The increasing carbon dioxide (CO₂) concentration in the atmosphere is generally associated with the increase in CO₂ emissions from the burning and consumption of fossil fuels, which has garnered the attention of various environmental protection organizations. In order to achieve an acceptable level of CO₂ in the atmosphere and meet the Paris Agreement’s goal of limiting the global average temperature rise to 1.5 °C [1], countries worldwide are taking active measures to advance global climate governance and meet the relevant commitments of the Paris Agreement. However, only reducing carbon dioxide (CO₂) emissions is insufficient. CCUS technology is one of the key technologies to achieve China’s carbon neutrality goal and has great strategic significance in realizing the low-carbon use of fossil energy. The use of this technology is crucial for achieving the goals of the Paris Agreement and ensuring its success. CCUS refers to the capture of carbon dioxide from carbon-intensive industries such as fossil-fuel-fired power generation, cement, steel, and other industries. Then, the captured CO₂ is compressed to a supercritical state and transported by road/railway, pipelines or ships to suitable storage/utilization sites. Next, it is injected into underground strata for permanent disposal or transported to chemical plants, where it is chemically reacted to produce compounds such as methanol and concrete, generating revenue. By the end of 2023, there were almost one hundred CCUS projects in operation or under development in China. More than half of these projects, already in operation, demonstrate a CO₂ capture capacity of approximately 4 million tons per year and an injection capacity of about 2 million tons per year [2]. Given the immense pressure to reduce emissions and the expanding scale of CCUS facilities and pipeline networks, the operation and management of CCUS projects exhibit characteristics such as wide distribution areas and high difficulty and complexity in the planning of pipeline networks. Therefore, research on CCUS supply chain management is crucial for promoting global climate governance and achieving sustainable development.
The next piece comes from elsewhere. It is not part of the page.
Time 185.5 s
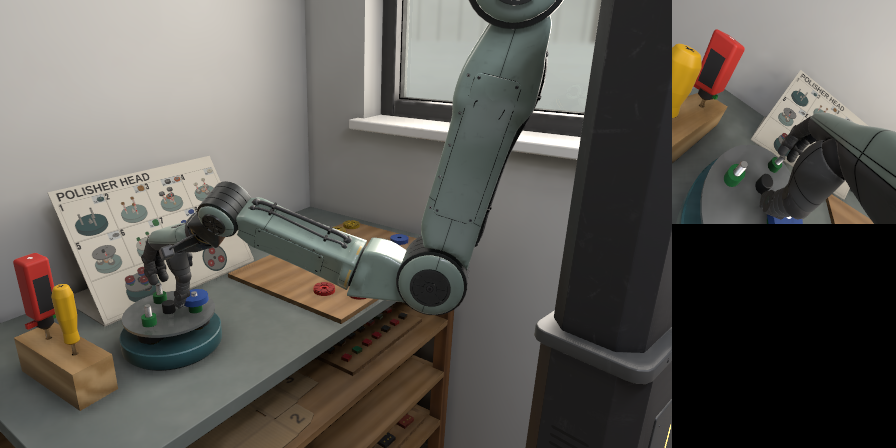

The CCUS SCN is a complex system that could be affected by various unforeseen disruptions, which may include the unpredictability surrounding geological storage capacity, the potential for CO₂ leakage within pipelines, and fluctuations in carbon tax policies. For example, the geological storage capacity of CO₂ can be significantly impacted by factors such as reservoir thickness, porosity, permeability, and the probability of earthquakes at the storage site. Additionally, the depth of CO₂ injection in the supercritical state must be at least 800 m below ground level. It is also challenging to observe or detect the anomalous movement of CO₂ and potential geological tectonic defects, which further increases uncertainty at the storage site. To address potential supply chain disruptions, it is necessary to design a resilient CCUS supply chain system. Enhancing the resilience of the CCUS SCN can mitigate its vulnerability, ensure stable operation and can strengthen the system’s ability to address risks. However, the resilience level of the CCUS supply chain needs to be moderate. A low level of resilience may not be able to cope with the complexity and variability of unexpected risks, while a high level of resilience may increase the total cost of the system.

To ensure the stable and efficient operation of the supply chain under uncertain environments, it is necessary to consider potential disruptions and propose effective measures for the related CCUS SCND resilience problems. This will strengthen the risk management capability of CCUS supply chains. The study of resilient CCUS SCND models under disruption risk scenarios has great theoretical and practical value. It can provide scientific decision support for the resilience design and operation of CCUS supply chains, promoting sustainable development and the application of CCUS technology while coping with potential disruption risks more effectively.

Supply chain management is an evolving research area, which currently focuses on dealing with the low-carbon goals (i.e., a green SC) and uncertain market environments with possible supply chain disruptions that could endanger the survival and growth of supply chains, i.e., resilience SCs [3,4]. Although extensive research has been conducted on the design and optimization of CCUS SCNs, there is still a lack of research on the resilient design and optimization of CCUS SCNs, which consider resilience strategies to mitigate the underlying disruption risks arising from storage/utilization facilities. In this paper, a stochastic mixed-integer linear programming model is formulated to design a resilient CCUS supply chain network under unexpected facility disruptions. The objective is to minimize the total expected cost of the supply chain (SC) while meeting the requirement for reducing CO₂ emissions. It determines the optimal network structure and CO₂ flow rate between nodes and constructs a resilient CCUS SCN model that can efficiently and effectively respond to underlying facility disruptions. To verify the model’s validity, we conducted a case study in Northeast China and used scenario analysis to simulate storage/utilization facility disruptions. We analyzed the impacts of factors such as sequestration/utilization facility disruptions and transshipment strategy on the CCUS SCN structure and its total cost. The results show that our proposed resilience model can provide efficient and cost-effective decision support for CCUS SC decision makers in the context of CCUS facility disruptions.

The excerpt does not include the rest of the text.